|Cato Policy Analysis No. 50||March 5, 1985|
by Paul Heyne
Paul Heyne is lecturer in economics at the University of Washington.
If values could always be clearly distinguished from facts and ends from means, debates over economic policy would be more productive and less rancorous.
The recently published First Draft of the U.S. Bishops' Pastoral Letter on Catholic Social Teaching and the U.S. Economy claims to be concerned primarily with values and ends. The fundamental issue in economic policy, according to the Letter, is the goals we ought to be pursuing and the moral objectives that ought to guide our choices. Throughout the Letter, the language and tone are those of the prophet or preacher, calling people to a reexamination of values, a new and compassionate vision, a lively sense of moral responsibility, a commitment to economic justice, a conversion of heart. Specific policies to implement the moral objectives advocated in the Letter are treated as a secondary issue that can be worked out later through reflection and dialogue.

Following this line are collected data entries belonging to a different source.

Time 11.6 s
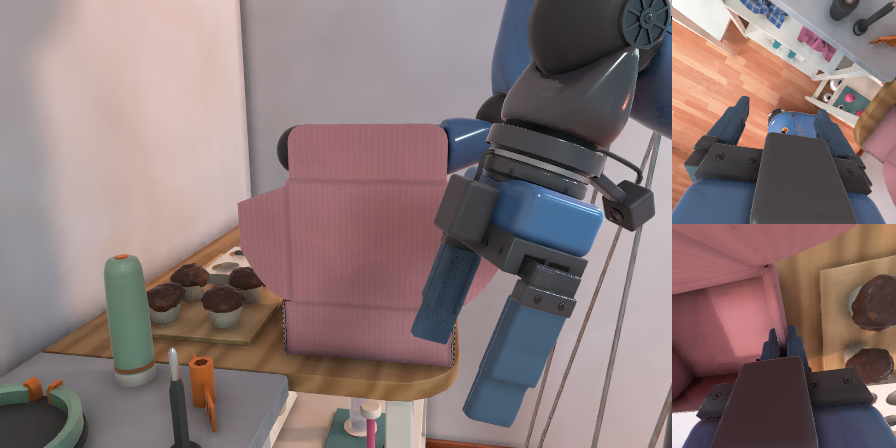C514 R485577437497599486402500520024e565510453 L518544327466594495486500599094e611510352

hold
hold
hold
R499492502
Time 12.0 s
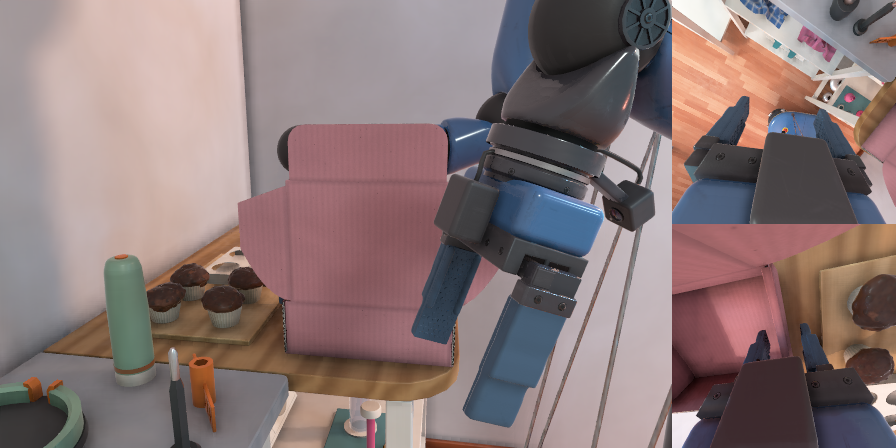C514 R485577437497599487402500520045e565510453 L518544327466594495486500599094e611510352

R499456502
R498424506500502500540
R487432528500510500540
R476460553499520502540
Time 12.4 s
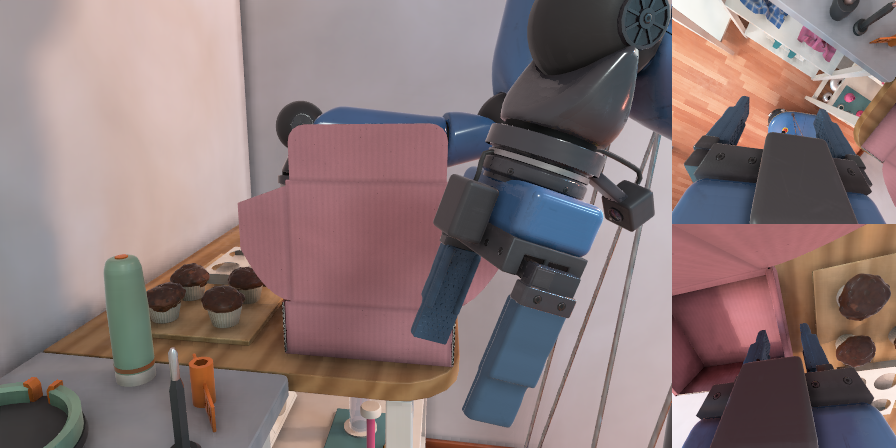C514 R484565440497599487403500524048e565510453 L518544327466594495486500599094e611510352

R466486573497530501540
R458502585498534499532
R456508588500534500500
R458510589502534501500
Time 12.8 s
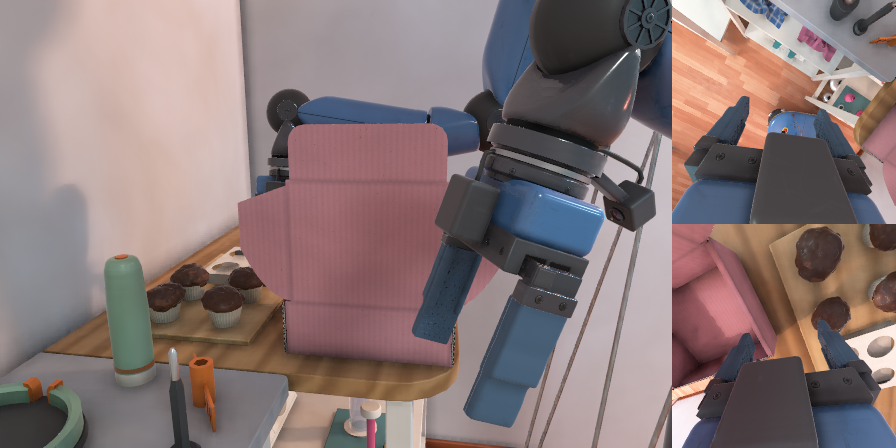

The first and hardest task is to determine the direction in which we ought to move.
Thirty years ago, in an influential essay entitled "The Methodology of Positive Economics," Milton Friedman ventured the judgment that currently in the Western world, and especially in the United States, differences about economic policy among disinterested citizens derive predominantly from different predictions about the economic consequences of taking action--differences that in principle can be eliminated by the progress of positive [i.e., scientific] economics--rather than from fundamental differences in basic values, differences about which men can ultimately only fight.
In Friedman's view, our hardest task is to agree on the specific policies most likely to promote our common objectives. Agreement on goals is much less of a problem, since we don't really disagree in any fundamental way on our basic values.

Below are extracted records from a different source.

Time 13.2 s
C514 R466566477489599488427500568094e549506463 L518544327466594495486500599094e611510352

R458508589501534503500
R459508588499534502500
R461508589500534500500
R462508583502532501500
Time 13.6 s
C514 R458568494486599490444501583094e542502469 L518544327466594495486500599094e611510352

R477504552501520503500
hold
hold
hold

If past experience in similar situations is any indication at all, the debate that the bishops have invited in response to their proposals (No. 22)* is going to founder on this issue. Defenders of the Letter will insist that the fundamental question is a moral one; critics will insist that it is the bishops' understanding of economics. The debate will turn rancorous as implications of indifference to suffering and injustice are exchanged for charges of culpable ignorance, each side maintaining that the other is the victim of an obsolete ideology.

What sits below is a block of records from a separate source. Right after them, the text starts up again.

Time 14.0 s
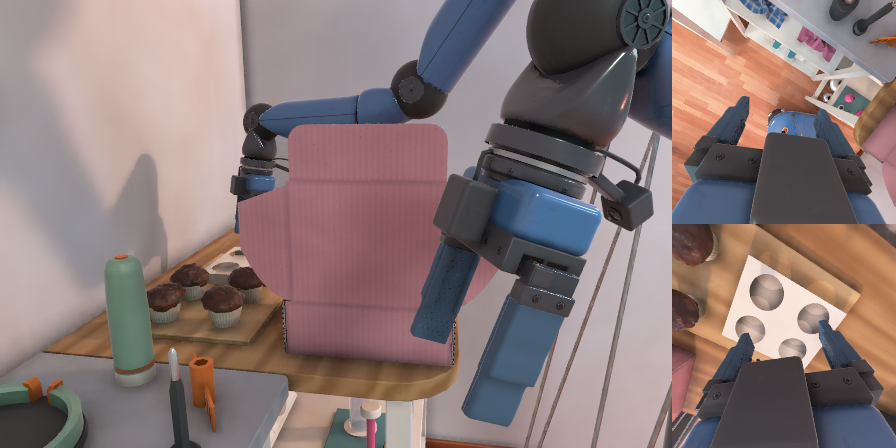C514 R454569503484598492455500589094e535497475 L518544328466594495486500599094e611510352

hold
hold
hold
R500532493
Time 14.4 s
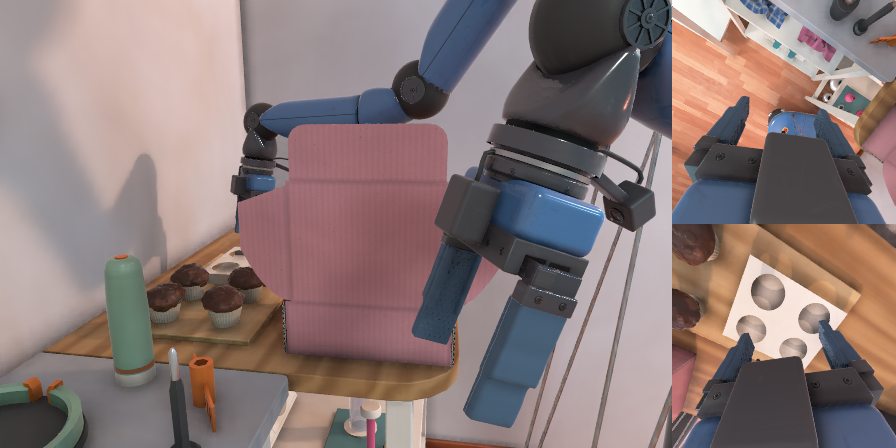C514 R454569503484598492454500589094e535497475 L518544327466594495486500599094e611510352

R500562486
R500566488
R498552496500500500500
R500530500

This inability to agree on what it is we are disagreeing about reflects the fact that our notions of how economic systems function are bound up with our conceptions of the goals they ought to serve. The bishops urge their objectives in passionate language because they believe that the American economic system is capable of performing in accord with their prescriptions--once the citizens of the United States commit themselves to a biblical (and humane) vision of economic life. This critique will argue that the bishops' moral analysis is misguided because economic systems cannot operate in the way that the bishops suppose they do.